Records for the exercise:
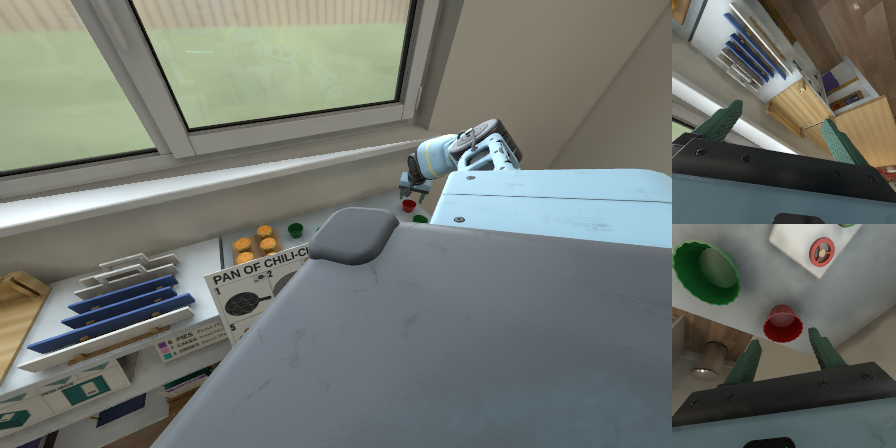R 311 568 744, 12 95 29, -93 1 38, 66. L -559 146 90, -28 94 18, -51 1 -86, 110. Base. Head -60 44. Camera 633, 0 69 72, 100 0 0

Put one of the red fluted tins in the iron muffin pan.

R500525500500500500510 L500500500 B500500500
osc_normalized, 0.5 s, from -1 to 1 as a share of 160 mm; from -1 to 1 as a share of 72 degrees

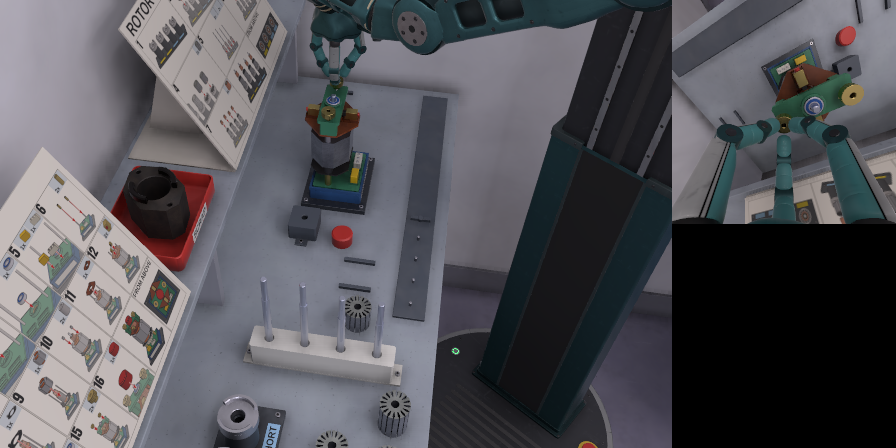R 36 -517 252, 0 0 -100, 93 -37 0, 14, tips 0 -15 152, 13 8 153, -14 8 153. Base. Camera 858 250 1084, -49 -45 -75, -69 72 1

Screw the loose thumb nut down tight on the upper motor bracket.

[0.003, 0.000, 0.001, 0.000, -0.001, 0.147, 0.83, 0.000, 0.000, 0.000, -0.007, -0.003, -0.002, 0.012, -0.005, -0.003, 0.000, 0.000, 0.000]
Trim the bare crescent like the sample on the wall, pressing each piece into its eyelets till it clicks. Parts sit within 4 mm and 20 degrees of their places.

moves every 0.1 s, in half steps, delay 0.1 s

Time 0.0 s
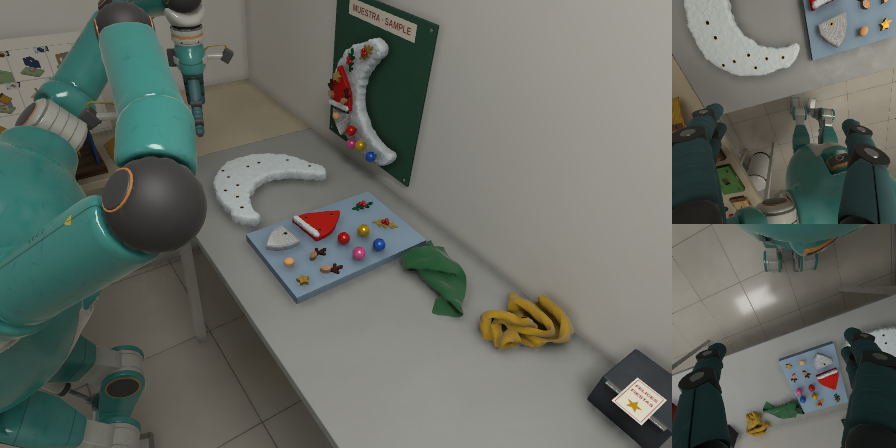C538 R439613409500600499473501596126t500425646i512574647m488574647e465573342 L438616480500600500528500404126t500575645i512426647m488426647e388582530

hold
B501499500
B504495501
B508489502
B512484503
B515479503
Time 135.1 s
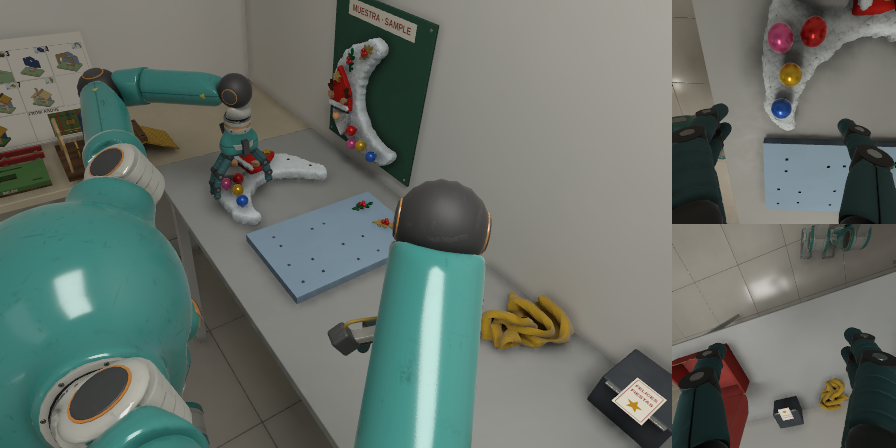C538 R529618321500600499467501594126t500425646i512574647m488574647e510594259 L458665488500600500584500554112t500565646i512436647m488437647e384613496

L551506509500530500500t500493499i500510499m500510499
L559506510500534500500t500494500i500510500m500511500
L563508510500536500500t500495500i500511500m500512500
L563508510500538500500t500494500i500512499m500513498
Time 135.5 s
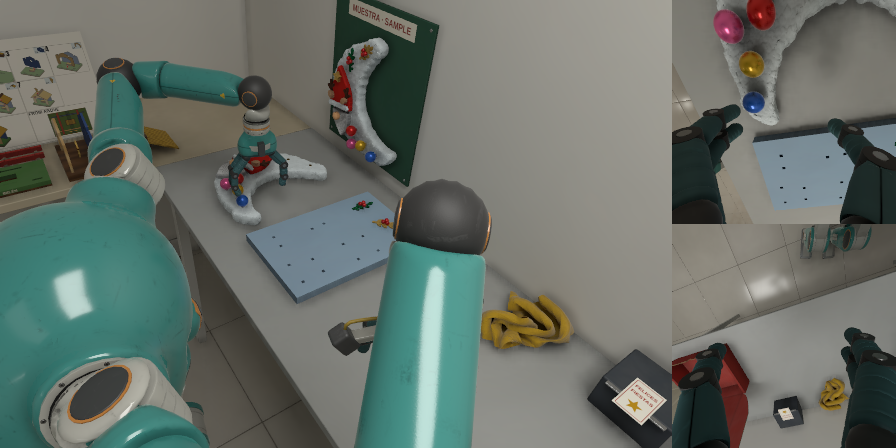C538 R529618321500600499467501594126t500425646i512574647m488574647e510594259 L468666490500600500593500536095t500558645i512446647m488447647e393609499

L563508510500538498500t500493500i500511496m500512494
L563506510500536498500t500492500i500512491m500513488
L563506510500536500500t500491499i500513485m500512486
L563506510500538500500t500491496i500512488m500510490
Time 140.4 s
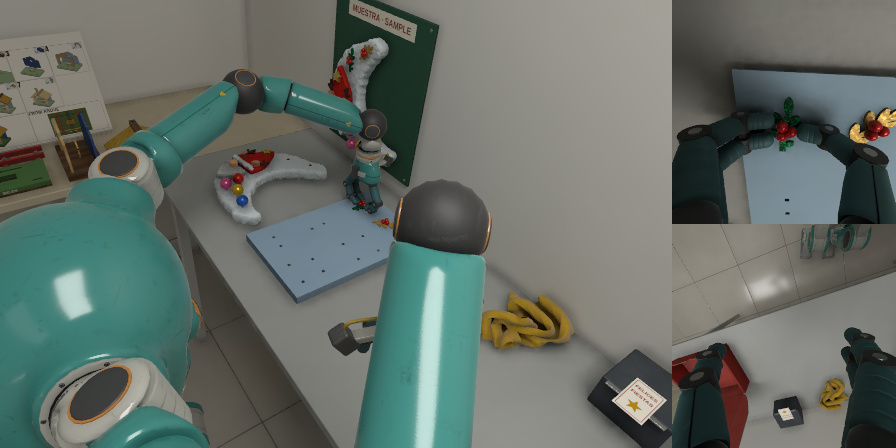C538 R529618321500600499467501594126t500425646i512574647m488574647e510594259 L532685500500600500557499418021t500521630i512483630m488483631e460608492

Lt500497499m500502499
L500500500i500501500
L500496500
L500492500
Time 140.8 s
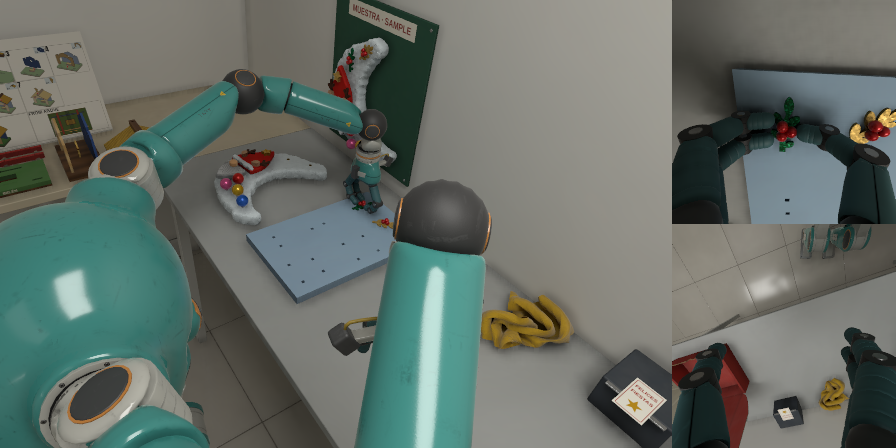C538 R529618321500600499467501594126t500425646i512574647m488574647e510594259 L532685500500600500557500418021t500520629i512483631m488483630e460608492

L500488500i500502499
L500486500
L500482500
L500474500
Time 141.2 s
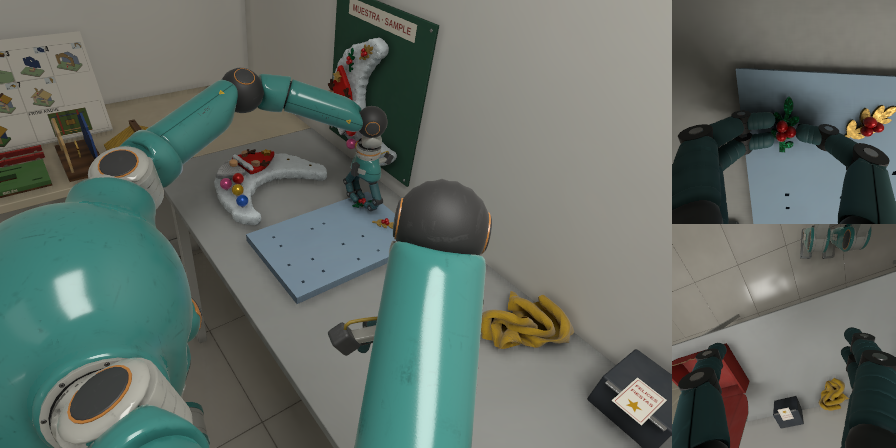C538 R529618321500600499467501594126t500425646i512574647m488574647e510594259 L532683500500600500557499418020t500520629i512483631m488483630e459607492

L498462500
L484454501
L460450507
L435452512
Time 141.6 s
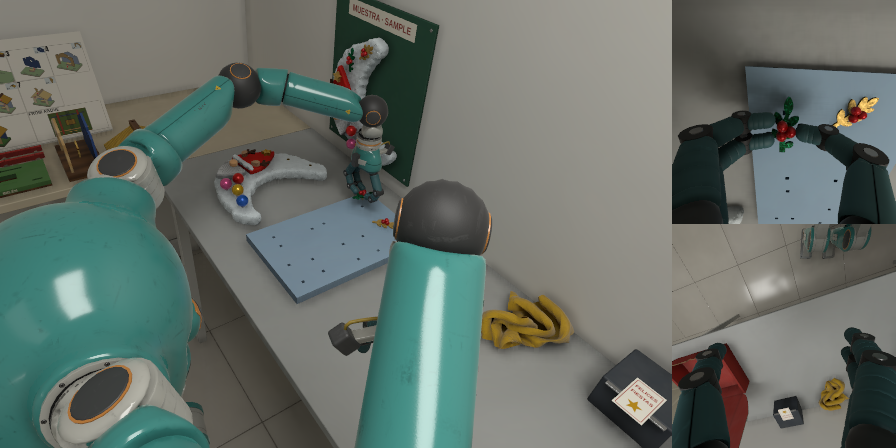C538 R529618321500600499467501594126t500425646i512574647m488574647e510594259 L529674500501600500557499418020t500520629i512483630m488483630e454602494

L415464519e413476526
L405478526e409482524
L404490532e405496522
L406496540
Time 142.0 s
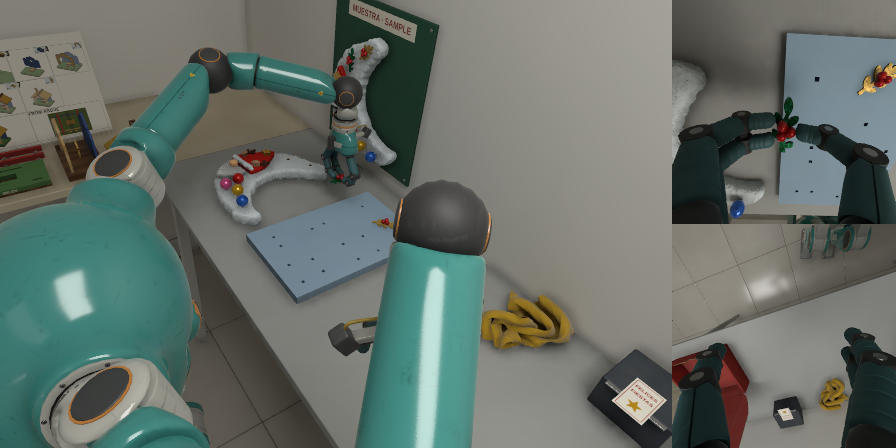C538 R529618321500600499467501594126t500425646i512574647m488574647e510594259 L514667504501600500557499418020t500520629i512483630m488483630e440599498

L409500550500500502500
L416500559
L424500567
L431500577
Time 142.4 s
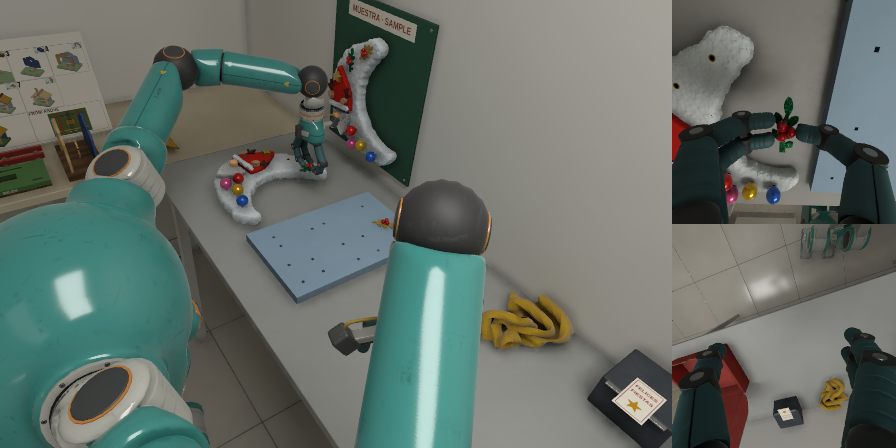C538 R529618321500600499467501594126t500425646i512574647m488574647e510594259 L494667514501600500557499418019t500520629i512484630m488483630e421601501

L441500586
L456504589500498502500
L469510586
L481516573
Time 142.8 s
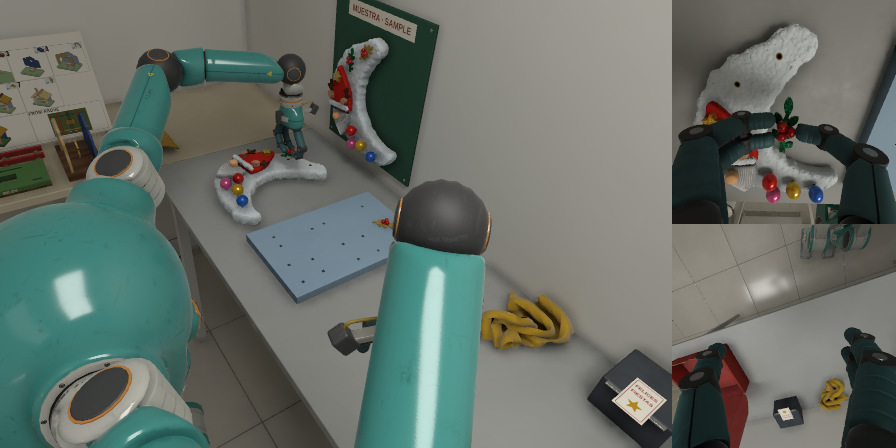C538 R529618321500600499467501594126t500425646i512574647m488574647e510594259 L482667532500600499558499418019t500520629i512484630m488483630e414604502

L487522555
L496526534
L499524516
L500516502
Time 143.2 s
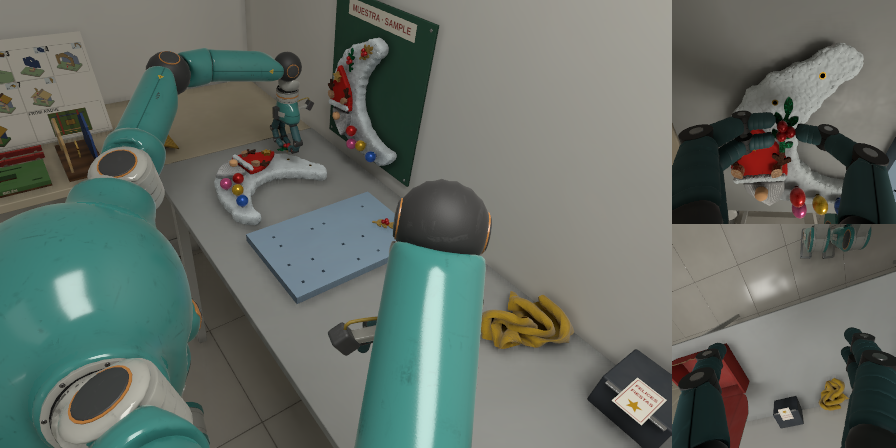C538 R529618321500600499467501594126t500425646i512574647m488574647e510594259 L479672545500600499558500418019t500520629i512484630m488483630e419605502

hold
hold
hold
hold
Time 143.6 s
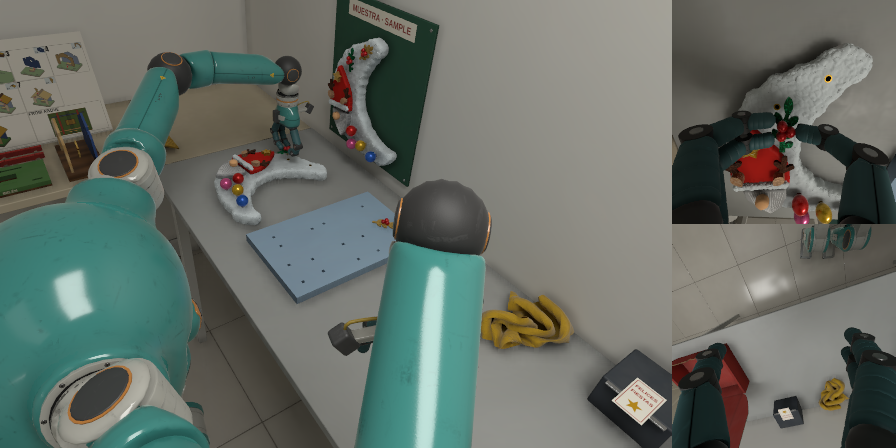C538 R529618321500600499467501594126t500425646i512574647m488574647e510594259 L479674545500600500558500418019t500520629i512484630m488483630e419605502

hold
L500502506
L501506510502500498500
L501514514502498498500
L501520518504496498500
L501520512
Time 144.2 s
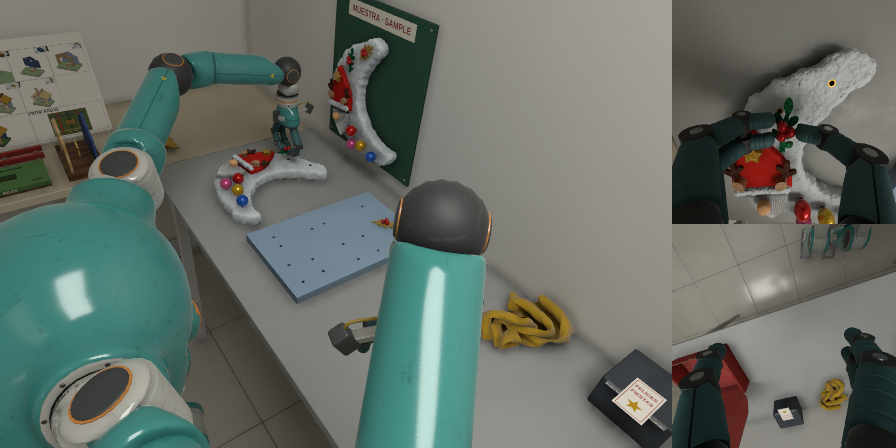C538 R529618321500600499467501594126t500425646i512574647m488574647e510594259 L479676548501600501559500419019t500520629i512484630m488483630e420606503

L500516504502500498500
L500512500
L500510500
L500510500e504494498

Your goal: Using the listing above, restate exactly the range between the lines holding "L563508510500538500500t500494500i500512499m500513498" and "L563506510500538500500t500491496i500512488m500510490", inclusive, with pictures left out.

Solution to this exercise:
L563508510500538500500t500494500i500512499m500513498
Time 135.5 s
C538 R529618321500600499467501594126t500425646i512574647m488574647e510594259 L468666490500600500593500536095t500558645i512446647m488447647e393609499

L563508510500538498500t500493500i500511496m500512494
L563506510500536498500t500492500i500512491m500513488
L563506510500536500500t500491499i500513485m500512486
L563506510500538500500t500491496i500512488m500510490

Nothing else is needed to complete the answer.